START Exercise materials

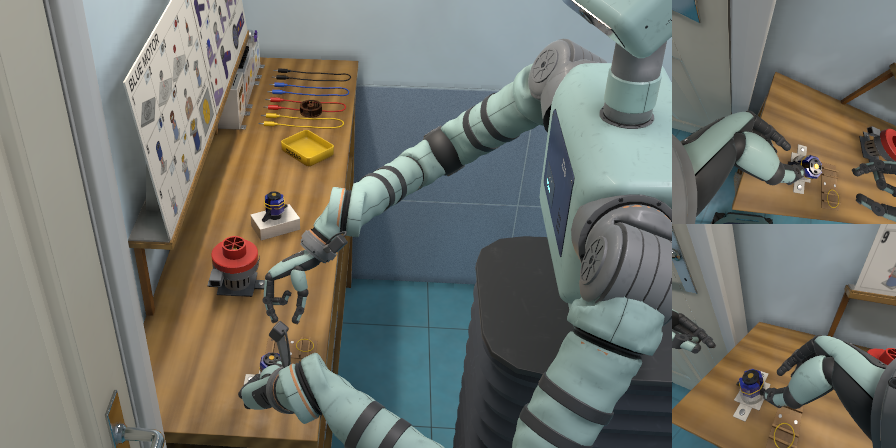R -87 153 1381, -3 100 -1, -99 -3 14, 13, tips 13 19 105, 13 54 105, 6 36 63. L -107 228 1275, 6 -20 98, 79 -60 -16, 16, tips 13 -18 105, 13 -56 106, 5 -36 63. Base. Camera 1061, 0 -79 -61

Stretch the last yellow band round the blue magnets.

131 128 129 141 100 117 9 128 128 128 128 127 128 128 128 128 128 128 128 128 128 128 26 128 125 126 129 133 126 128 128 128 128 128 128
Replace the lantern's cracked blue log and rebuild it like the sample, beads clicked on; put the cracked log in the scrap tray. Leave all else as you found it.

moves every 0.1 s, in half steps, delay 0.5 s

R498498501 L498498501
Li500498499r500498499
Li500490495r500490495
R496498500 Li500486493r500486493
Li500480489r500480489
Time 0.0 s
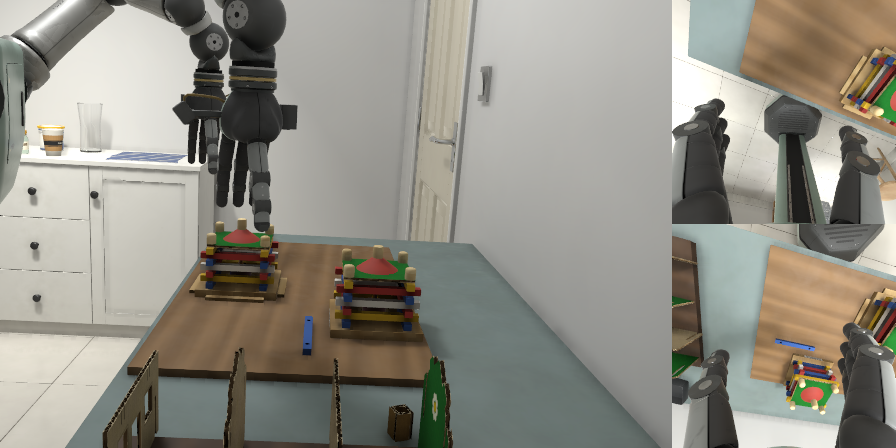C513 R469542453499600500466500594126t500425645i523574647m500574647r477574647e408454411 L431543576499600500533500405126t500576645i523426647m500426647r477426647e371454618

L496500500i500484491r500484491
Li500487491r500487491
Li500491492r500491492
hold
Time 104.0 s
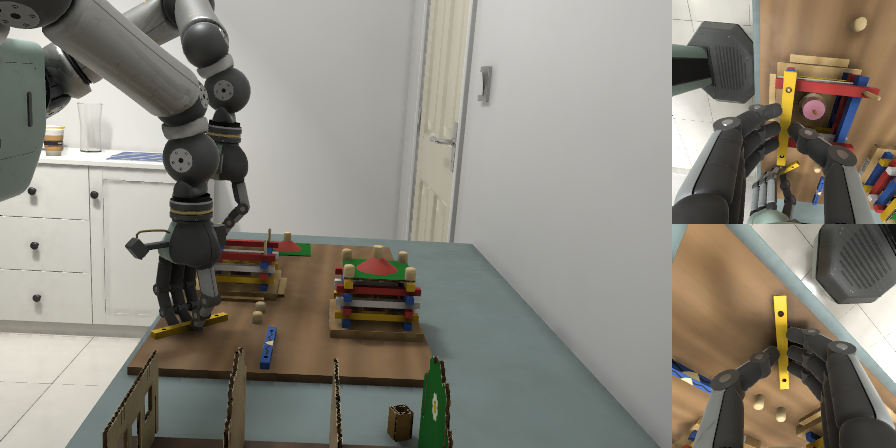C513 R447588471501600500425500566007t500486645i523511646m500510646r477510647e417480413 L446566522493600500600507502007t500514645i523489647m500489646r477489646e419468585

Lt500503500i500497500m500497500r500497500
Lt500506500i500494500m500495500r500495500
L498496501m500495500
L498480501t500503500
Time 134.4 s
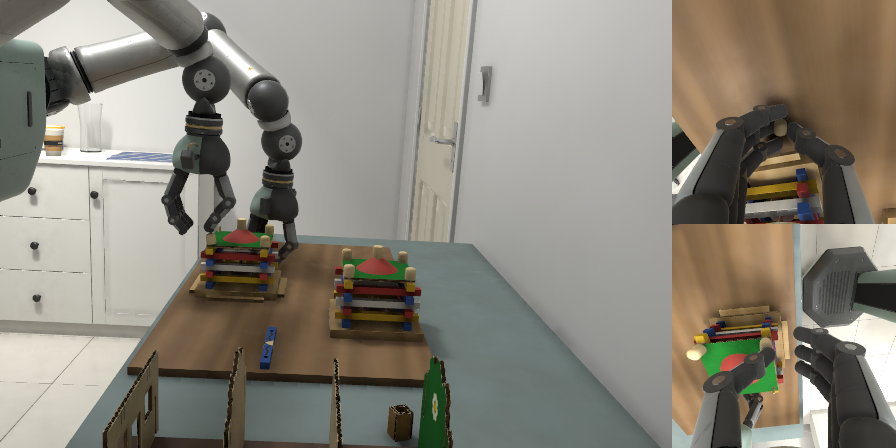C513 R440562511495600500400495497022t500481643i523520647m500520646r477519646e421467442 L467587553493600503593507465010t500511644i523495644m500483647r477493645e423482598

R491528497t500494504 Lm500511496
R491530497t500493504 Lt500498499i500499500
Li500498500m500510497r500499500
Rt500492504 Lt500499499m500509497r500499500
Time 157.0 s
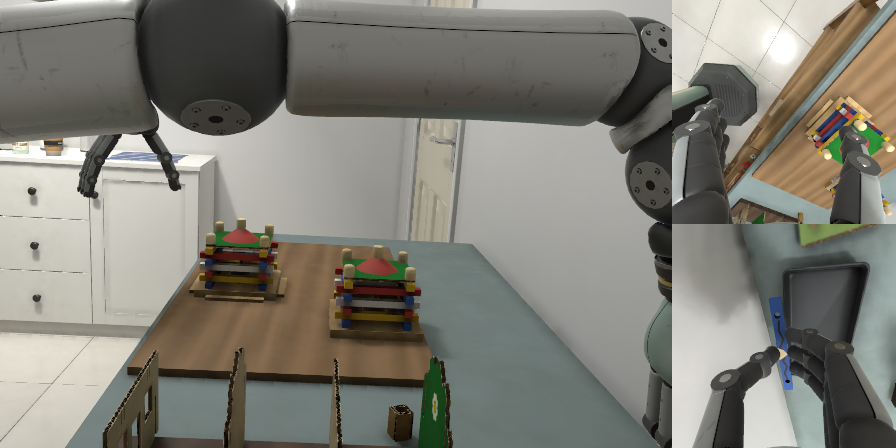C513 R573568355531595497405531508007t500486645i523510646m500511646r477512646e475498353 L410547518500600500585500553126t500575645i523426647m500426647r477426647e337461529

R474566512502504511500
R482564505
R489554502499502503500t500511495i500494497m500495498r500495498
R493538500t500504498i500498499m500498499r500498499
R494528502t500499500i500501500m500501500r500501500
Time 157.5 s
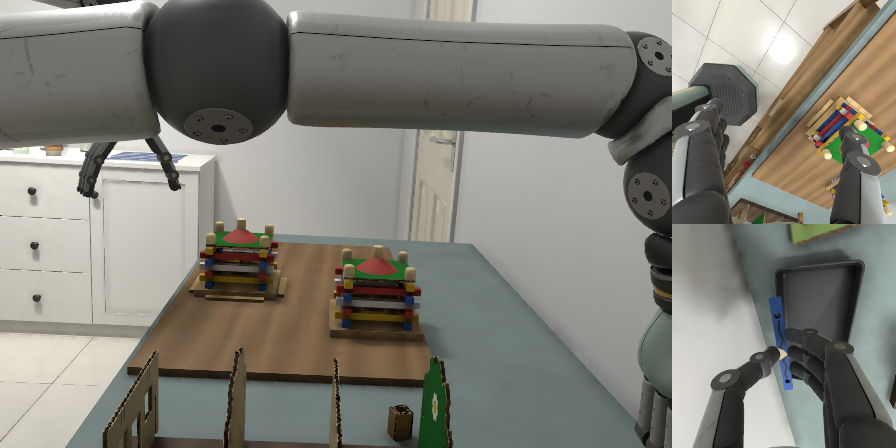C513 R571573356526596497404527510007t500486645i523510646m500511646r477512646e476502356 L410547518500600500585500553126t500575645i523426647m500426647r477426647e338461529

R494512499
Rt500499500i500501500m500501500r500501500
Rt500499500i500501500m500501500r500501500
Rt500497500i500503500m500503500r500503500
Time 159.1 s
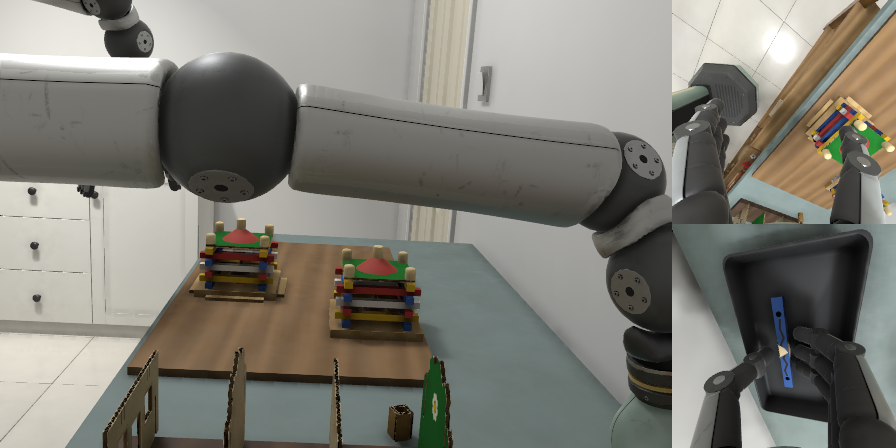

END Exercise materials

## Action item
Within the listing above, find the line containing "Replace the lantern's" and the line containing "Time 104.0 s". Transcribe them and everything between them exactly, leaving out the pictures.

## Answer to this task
Replace the lantern's cracked blue log and rebuild it like the sample, beads clicked on; put the cracked log in the scrap tray. Leave all else as you found it.

moves every 0.1 s, in half steps, delay 0.5 s

R498498501 L498498501
Li500498499r500498499
Li500490495r500490495
R496498500 Li500486493r500486493
Li500480489r500480489
Time 0.0 s
C513 R469542453499600500466500594126t500425645i523574647m500574647r477574647e408454411 L431543576499600500533500405126t500576645i523426647m500426647r477426647e371454618

L496500500i500484491r500484491
Li500487491r500487491
Li500491492r500491492
hold
Time 104.0 s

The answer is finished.